The hotel restaurant was deserted, and I sat in the lobby instead. I passed the time by watching the woman who was acting as hostess. She was efficiency incarnate. She maneuvered expertly, very seriously, and never inelegantly among the tables, offering tea and coffee. Her comings and goings, all her gestures, were impeccable, worthy of study; they were a reminder that there is an art to everything, a way of executing things properly. She wore a tailored suit whose only elements of uniform were the little brushstrokes of corporate colors on her belt and her shoes.
I noticed that after listening to the guests’ orders it was she herself who disappeared and reappeared with a heavy tray that she would deposit on the low tables. I was surprised. Really, her role ought to have been heading up an army of waiters and waitresses to whom she could pass the orders.
I barely had to signal (not even a signal — I simply raised my eyes and met hers) to get her over to my armchair. The black coffee and newspapers I asked her for were only an excuse to see her from up close and to hear her voice. She smiled — just a little, but just right — and went off to the little bar in the corner of the room. I was surprised again to see that it was she who operated the espresso machine. And then she vanished, the task half done. The diligence of her wordless promise didn’t seem to match the fifteen minutes it took her to reappear with a newspaper in her hand. No tray, no sash with the hotel’s logo; she was clearly much more mortified than I was by this lack of formalities in an establishment that would appear to guarantee them to the guest as he arrives, and that doubtless charges dearly for them as he departs. And I think that the liking, or at least the fellow feeling, she inspired in me was mutual. That she noticed that I noticed the absence of these details, in the same way that one lost in an uncivilized country finally finds a person who speaks his language.
She apologized as she handed it to me — they could only get local papers today. As for the coffee, the machine had run out of cartridges and it would be a while before they could get more. I didn’t have to ask why; my gesture of very slight surprise was enough to make her tell me that from midday onwards there would be some disruptions in the normal functioning of the hotel.

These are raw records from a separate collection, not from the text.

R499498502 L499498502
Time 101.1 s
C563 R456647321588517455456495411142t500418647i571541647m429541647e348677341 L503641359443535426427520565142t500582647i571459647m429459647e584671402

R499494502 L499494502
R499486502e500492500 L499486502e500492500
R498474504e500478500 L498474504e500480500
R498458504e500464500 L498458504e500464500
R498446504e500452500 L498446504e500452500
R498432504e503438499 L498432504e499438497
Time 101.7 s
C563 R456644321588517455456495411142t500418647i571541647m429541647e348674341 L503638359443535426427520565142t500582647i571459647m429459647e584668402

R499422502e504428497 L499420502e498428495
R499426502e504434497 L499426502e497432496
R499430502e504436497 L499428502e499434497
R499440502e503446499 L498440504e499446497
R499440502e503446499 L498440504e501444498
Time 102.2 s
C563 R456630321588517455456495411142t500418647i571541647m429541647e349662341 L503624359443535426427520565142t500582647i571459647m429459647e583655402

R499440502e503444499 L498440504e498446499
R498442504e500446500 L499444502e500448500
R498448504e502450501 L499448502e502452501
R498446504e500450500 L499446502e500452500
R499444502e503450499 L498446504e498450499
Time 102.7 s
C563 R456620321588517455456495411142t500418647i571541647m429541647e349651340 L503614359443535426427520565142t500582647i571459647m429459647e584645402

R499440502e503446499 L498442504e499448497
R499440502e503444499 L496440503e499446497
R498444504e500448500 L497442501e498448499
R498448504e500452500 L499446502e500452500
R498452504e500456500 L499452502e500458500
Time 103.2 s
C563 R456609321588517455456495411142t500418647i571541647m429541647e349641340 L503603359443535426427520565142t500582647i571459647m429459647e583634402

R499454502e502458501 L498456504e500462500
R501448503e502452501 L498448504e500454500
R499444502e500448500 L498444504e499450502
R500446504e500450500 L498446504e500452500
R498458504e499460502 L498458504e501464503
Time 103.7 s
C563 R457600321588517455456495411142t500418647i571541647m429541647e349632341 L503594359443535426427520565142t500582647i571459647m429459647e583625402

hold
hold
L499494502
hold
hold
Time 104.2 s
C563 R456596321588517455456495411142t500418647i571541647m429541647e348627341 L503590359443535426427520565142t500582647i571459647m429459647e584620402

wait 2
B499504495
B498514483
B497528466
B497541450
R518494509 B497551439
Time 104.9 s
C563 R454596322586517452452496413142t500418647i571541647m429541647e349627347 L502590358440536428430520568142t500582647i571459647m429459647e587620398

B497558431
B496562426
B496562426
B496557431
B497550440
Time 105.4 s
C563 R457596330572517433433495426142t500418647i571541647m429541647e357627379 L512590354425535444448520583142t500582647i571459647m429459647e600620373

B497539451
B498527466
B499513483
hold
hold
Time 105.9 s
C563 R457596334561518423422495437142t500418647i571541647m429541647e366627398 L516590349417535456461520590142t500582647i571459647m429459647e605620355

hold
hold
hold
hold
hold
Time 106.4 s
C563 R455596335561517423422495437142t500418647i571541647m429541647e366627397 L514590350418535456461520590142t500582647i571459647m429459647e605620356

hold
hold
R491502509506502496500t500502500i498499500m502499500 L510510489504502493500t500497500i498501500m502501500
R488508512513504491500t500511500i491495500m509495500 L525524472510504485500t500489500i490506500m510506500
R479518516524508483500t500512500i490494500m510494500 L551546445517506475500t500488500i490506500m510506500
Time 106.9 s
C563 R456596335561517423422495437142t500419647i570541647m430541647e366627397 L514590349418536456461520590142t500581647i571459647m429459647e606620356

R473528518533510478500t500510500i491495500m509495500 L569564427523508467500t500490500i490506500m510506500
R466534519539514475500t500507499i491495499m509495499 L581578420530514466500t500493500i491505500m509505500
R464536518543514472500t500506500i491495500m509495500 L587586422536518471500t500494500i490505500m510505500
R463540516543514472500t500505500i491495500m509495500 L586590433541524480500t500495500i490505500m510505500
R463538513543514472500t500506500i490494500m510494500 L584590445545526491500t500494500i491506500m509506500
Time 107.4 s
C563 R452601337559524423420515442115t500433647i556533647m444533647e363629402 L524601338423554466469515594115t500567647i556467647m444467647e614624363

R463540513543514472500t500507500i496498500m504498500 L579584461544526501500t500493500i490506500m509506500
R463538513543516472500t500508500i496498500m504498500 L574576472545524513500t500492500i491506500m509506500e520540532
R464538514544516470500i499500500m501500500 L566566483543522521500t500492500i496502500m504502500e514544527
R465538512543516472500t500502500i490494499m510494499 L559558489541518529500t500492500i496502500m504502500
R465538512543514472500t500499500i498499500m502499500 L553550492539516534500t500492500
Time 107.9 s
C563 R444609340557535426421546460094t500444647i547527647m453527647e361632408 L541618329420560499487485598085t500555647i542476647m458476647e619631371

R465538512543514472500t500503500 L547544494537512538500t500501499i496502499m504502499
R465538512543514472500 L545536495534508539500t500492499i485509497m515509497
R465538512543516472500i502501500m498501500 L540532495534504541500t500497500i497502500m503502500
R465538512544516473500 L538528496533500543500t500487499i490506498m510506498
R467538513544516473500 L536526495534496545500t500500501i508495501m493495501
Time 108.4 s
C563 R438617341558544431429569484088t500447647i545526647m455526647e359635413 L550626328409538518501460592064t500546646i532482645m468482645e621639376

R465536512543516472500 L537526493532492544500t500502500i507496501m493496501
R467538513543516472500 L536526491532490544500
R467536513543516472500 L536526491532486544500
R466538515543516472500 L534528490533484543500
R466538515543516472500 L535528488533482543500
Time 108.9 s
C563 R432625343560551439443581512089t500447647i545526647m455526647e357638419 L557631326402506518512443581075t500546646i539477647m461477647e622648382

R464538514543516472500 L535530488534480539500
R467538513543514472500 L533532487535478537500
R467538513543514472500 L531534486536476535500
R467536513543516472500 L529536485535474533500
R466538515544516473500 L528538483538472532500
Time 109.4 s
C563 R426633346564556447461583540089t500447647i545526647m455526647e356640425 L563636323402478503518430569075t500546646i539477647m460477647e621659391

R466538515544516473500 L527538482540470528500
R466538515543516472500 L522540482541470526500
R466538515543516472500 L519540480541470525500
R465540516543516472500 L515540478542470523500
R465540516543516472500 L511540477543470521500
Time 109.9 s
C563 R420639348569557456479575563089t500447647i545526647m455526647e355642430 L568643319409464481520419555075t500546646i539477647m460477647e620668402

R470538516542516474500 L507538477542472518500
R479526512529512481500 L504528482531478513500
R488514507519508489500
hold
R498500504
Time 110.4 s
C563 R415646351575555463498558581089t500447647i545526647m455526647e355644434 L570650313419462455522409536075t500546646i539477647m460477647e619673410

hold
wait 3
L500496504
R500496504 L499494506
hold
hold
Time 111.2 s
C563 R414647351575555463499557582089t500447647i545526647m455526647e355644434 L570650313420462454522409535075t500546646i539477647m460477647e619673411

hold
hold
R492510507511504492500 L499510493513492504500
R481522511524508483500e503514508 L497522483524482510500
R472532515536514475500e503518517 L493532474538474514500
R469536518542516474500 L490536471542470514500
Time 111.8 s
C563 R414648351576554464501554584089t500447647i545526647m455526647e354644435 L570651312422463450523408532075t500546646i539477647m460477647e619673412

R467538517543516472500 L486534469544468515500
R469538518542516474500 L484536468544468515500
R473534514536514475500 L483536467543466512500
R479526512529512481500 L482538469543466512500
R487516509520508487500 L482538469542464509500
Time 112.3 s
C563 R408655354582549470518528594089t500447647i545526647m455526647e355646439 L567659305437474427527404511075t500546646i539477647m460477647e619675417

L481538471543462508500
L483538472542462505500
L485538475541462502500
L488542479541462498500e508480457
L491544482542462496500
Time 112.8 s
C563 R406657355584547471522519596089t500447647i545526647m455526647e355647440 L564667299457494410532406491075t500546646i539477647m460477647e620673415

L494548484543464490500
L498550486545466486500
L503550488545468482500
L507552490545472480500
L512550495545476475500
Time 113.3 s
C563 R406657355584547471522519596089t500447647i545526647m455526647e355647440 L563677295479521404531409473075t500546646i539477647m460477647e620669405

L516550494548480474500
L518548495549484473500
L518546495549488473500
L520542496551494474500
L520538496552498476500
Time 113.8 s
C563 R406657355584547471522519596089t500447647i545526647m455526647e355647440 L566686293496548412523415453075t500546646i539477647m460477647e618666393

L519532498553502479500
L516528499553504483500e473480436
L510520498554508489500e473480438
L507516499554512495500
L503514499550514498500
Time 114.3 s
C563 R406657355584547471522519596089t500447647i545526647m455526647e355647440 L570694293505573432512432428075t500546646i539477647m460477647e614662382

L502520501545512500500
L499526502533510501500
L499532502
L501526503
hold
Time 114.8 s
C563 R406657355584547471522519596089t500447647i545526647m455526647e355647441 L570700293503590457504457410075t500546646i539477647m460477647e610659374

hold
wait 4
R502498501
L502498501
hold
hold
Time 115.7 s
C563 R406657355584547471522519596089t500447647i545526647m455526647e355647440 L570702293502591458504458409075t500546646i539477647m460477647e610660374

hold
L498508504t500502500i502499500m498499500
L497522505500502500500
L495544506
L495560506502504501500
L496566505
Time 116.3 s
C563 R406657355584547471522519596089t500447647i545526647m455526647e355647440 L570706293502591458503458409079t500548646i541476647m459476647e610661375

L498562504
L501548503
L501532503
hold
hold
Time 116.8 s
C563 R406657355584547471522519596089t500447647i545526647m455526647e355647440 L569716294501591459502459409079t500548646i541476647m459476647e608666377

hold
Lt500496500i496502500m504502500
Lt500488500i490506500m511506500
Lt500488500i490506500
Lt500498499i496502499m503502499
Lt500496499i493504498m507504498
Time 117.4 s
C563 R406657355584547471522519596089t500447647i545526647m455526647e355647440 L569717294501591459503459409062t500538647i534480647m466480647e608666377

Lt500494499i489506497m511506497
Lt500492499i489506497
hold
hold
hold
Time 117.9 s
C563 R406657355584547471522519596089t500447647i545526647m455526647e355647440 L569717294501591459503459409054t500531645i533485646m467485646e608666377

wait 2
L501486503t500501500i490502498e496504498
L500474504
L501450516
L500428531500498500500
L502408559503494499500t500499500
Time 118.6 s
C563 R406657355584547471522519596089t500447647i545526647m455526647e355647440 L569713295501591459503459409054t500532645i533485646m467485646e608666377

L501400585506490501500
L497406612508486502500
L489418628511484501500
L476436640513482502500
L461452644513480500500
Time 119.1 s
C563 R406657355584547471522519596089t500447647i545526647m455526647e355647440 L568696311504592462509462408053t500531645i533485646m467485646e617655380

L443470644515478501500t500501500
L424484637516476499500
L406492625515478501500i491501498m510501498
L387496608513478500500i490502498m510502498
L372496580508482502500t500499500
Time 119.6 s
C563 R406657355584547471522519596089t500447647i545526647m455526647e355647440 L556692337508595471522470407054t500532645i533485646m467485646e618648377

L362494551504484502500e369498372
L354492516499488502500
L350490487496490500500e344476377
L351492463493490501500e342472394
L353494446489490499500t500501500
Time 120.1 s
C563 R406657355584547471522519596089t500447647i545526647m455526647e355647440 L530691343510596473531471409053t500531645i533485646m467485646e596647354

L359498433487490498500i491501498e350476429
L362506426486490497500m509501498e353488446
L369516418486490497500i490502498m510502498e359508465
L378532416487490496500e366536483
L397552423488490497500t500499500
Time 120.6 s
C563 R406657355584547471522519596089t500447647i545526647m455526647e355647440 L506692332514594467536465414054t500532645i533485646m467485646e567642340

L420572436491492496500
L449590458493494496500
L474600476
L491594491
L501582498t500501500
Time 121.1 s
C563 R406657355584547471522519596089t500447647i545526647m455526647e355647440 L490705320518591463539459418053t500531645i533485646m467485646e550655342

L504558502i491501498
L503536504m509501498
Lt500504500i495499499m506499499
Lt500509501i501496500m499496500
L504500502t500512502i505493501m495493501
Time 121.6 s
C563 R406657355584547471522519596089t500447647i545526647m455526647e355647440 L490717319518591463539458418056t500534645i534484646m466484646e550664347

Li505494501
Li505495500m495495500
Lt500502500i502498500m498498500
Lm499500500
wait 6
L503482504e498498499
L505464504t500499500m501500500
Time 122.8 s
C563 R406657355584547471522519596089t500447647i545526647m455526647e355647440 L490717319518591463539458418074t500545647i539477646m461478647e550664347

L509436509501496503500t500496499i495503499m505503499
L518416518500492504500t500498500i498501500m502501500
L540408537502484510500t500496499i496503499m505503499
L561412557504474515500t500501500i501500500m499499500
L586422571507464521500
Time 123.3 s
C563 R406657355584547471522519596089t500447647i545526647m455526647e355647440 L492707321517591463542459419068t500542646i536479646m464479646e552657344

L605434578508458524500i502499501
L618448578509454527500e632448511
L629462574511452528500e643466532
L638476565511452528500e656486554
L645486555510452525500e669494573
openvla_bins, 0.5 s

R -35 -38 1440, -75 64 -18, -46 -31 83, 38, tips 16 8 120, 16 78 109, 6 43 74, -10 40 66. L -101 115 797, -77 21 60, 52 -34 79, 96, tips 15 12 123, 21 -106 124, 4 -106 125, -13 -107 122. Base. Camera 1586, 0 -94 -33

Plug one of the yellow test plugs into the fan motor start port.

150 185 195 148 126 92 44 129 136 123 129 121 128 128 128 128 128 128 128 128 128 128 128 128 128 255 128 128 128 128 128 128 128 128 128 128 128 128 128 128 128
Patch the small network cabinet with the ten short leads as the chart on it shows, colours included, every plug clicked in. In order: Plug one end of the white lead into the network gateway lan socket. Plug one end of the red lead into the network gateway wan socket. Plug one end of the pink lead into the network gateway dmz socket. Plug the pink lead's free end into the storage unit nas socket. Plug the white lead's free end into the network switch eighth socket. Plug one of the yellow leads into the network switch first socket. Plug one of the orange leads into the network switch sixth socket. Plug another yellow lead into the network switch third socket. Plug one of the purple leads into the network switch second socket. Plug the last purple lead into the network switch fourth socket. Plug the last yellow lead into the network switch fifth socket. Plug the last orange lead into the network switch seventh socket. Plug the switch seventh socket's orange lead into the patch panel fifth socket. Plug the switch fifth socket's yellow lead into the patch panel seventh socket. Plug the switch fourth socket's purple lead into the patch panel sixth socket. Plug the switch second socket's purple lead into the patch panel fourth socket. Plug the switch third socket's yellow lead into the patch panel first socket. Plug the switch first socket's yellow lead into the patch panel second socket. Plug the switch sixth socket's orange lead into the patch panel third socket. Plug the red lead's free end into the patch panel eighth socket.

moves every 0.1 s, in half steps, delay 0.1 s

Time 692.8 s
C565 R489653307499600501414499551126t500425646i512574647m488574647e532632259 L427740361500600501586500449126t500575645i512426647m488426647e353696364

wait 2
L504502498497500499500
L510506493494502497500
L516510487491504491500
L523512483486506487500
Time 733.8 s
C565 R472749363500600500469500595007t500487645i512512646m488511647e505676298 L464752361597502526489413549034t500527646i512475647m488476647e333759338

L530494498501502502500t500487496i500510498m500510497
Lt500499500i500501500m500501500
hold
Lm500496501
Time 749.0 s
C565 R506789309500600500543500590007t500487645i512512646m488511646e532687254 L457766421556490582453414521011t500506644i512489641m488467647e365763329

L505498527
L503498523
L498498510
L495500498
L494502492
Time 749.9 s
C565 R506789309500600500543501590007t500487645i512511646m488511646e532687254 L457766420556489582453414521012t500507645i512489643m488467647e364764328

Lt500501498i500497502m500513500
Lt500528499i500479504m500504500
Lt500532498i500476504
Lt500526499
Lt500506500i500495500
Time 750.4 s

It seems the parent company and the recently appointed director have failed to comply with what’s been laid out in the industry agreements. Apparently, the unions have been nursing wounds and planning formal complaints for weeks. And today was the very day they had agreed on for a series of strikes and protests.
After a pause, she asked me with a pained, conspiratorial movement if I could hear anything. I remembered the man with the slippers in the poet’s hotel, his inaudible radio stuck in a loop of repeated songs. Once again, I couldn’t hear anything, and I told her as much.
“Exactly.”
Her answer was quick, triumphant, and bitter. We ought to have been able to hear the ambient music programed to play twenty-four hours a day in the hotel’s common areas.
She pointed to a used coffee cup on one of the little, low tables.
“You see this? Well, you shouldn’t have to. It shouldn’t be there.”
But she can’t cover the other staff members’ absences on her own. In fact, she explained, she shouldn’t be there, either. It isn’t part of her purview as a middle manager. But today, apparently, a lot of managers like herself, and even some directors (she pronounced the italics), have had to get up out of their offices and get to work at reception or in the rooms. This didn’t exactly mean she feared to get her hands dirty — though she must have taken her rings off for a bit, because I could see the marks on her magnificent fingers. The ones who drew the short straws had to make up the rooms or dry glasses in the kitchen. The head events organizer was serving the breakfast this morning. If they don’t make progress on the negotiations, she told me solemnly, the hotel will find itself hurtling down the slippery slope from a discreet strike to an all-out war on strikebreakers.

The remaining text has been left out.